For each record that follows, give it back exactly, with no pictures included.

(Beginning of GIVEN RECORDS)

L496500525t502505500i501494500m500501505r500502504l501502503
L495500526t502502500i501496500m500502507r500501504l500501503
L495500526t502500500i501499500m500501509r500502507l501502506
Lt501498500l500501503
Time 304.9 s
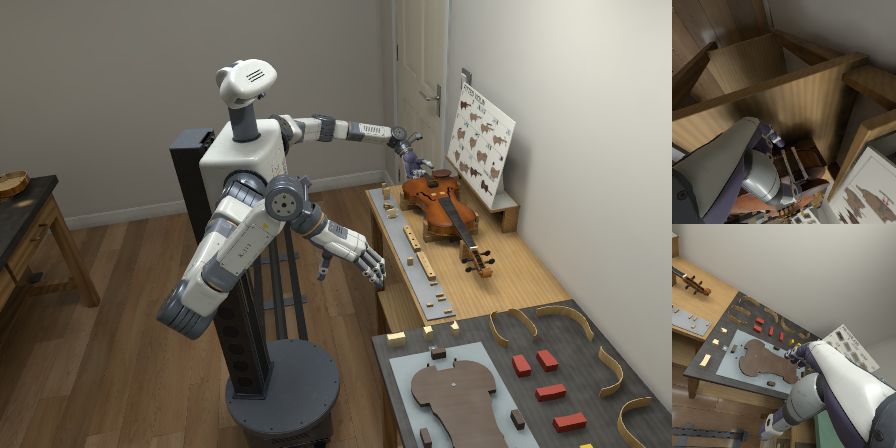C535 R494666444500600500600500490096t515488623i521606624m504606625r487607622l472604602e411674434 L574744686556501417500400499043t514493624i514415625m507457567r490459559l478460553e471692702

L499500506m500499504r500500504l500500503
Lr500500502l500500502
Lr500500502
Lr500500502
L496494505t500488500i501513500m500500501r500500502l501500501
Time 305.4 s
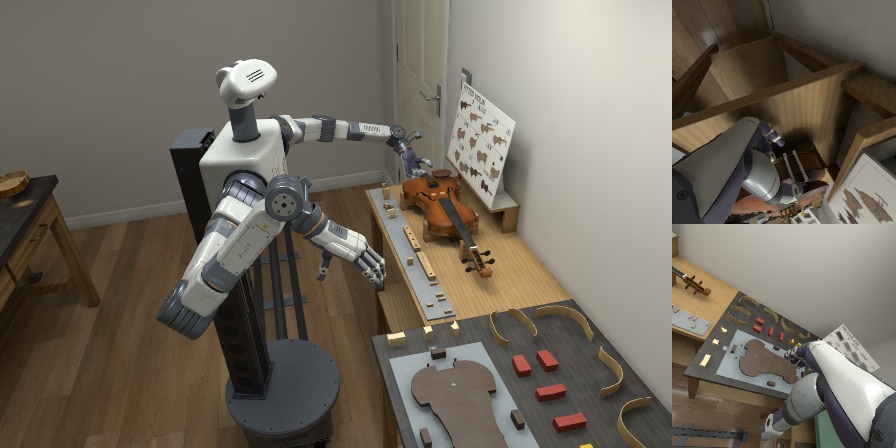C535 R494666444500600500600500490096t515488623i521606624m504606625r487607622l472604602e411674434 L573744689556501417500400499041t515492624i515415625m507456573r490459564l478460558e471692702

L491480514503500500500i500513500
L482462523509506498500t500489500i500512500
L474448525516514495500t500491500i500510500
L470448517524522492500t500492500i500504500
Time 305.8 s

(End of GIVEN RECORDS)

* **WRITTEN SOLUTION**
L496500525t502505500i501494500m500501505r500502504l501502503
L495500526t502502500i501496500m500502507r500501504l500501503
L495500526t502500500i501499500m500501509r500502507l501502506
Lt501498500l500501503
Time 304.9 s
C535 R494666444500600500600500490096t515488623i521606624m504606625r487607622l472604602e411674434 L574744686556501417500400499043t514493624i514415625m507457567r490459559l478460553e471692702

L499500506m500499504r500500504l500500503
Lr500500502l500500502
Lr500500502
Lr500500502
L496494505t500488500i501513500m500500501r500500502l501500501
Time 305.4 s
C535 R494666444500600500600500490096t515488623i521606624m504606625r487607622l472604602e411674434 L573744689556501417500400499041t515492624i515415625m507456573r490459564l478460558e471692702

L491480514503500500500i500513500
L482462523509506498500t500489500i500512500
L474448525516514495500t500491500i500510500
L470448517524522492500t500492500i500504500
Time 305.8 s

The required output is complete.